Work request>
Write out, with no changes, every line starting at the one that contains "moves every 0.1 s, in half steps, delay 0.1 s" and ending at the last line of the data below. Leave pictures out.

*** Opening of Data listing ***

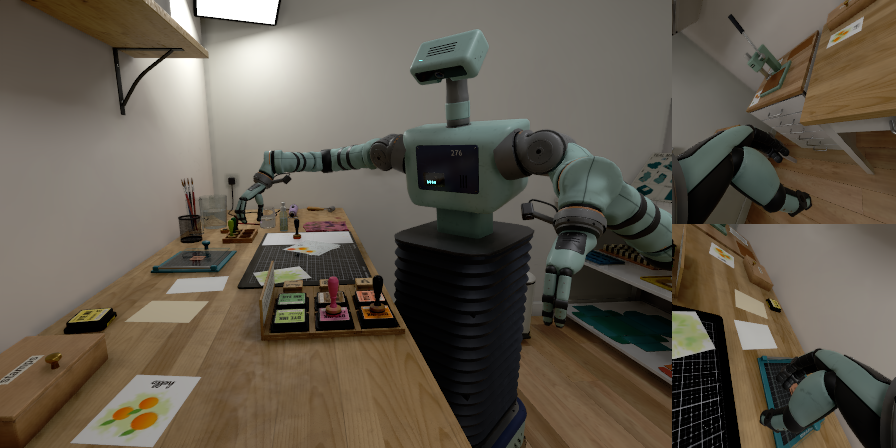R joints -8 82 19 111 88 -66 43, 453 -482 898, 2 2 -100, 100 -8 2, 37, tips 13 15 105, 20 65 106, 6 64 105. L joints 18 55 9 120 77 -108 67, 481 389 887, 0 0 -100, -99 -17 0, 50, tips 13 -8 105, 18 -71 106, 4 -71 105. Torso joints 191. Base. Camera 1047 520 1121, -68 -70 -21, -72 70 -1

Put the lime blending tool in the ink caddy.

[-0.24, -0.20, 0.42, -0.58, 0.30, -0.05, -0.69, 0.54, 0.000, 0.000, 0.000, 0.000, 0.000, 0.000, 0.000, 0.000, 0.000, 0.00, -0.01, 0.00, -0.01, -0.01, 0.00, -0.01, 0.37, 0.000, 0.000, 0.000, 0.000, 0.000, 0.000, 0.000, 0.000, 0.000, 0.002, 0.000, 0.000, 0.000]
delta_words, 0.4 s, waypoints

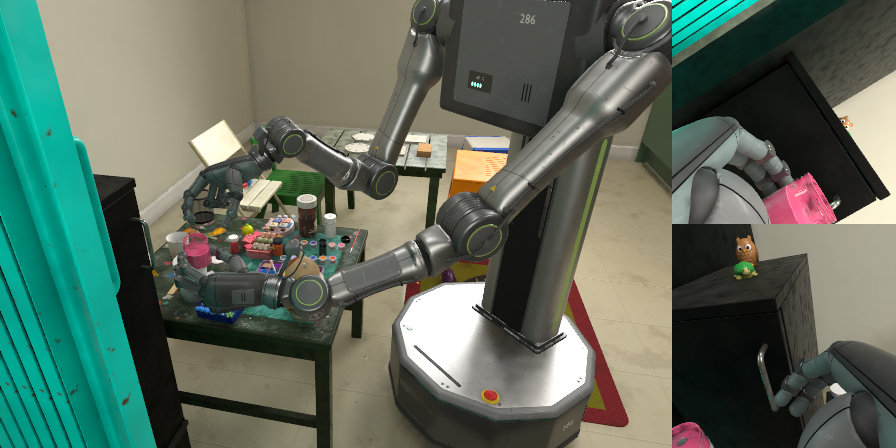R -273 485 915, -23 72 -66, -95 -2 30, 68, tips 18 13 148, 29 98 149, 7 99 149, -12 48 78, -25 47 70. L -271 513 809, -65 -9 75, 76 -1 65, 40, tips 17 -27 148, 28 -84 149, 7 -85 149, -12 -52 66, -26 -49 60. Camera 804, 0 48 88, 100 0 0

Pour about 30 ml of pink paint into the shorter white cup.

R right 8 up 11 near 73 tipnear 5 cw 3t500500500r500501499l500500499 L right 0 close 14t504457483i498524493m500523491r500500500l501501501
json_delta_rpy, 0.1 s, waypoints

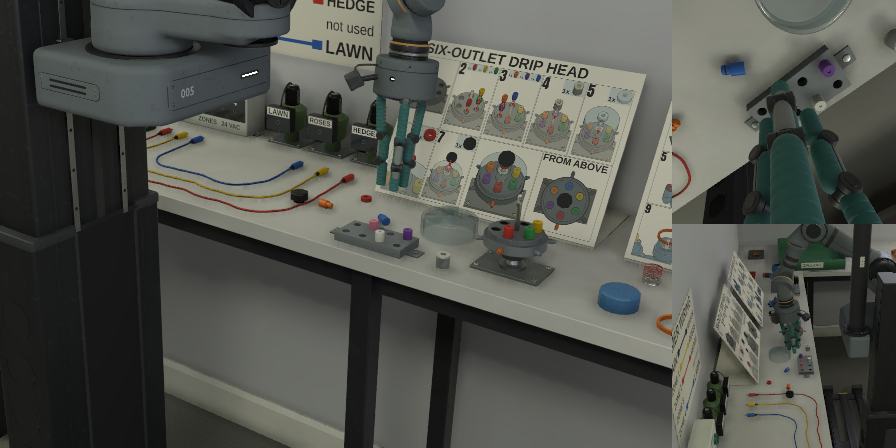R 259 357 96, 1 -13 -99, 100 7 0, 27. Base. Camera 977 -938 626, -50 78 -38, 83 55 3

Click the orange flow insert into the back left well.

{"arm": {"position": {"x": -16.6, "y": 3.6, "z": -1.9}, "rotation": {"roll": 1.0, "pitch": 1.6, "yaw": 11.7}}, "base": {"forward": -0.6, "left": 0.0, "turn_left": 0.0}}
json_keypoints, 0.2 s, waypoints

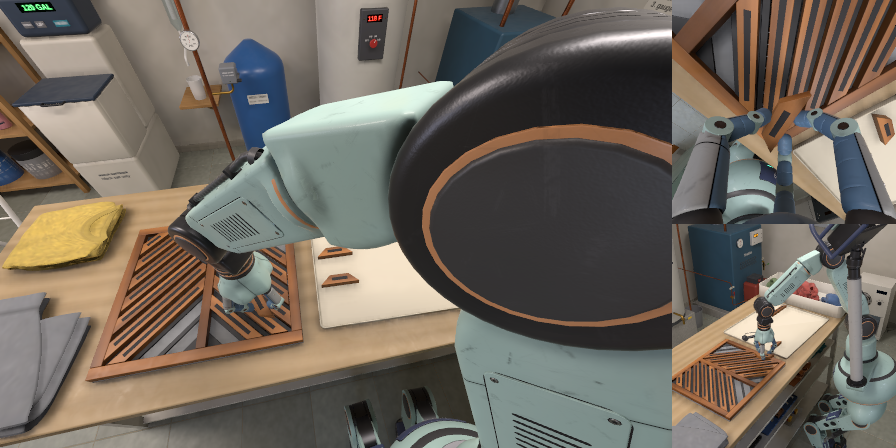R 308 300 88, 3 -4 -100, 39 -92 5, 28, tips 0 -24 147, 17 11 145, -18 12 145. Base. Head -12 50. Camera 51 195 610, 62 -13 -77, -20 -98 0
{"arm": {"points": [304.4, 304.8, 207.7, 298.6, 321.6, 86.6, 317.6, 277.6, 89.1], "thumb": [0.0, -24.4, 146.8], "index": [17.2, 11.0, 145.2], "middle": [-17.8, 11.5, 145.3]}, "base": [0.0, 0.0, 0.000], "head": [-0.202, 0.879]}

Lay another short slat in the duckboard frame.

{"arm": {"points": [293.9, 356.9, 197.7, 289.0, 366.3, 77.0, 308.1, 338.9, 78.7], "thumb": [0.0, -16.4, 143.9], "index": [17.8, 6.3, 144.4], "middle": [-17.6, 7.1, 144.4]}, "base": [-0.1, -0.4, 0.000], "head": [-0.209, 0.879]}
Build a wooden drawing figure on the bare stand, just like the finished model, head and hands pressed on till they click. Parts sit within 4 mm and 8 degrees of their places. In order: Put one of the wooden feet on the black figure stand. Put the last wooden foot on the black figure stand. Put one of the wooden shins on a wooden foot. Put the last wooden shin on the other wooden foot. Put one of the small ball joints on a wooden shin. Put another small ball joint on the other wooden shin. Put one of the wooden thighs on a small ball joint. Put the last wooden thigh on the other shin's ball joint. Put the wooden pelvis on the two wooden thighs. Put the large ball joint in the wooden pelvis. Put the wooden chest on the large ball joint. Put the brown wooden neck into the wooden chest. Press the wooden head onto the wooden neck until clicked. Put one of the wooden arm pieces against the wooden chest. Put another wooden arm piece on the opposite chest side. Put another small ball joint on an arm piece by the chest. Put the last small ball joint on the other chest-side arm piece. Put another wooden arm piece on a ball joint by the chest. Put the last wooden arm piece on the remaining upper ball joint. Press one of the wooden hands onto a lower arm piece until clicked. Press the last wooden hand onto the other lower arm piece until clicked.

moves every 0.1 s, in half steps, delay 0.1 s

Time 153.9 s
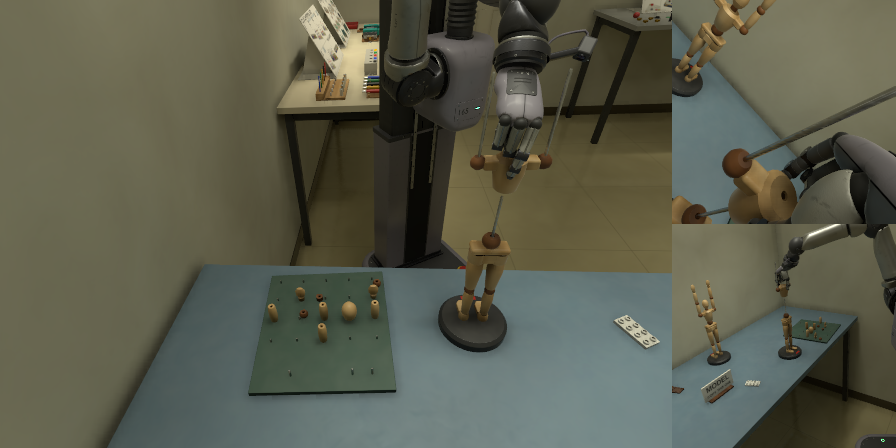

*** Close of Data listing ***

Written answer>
moves every 0.1 s, in half steps, delay 0.1 s

Time 153.9 s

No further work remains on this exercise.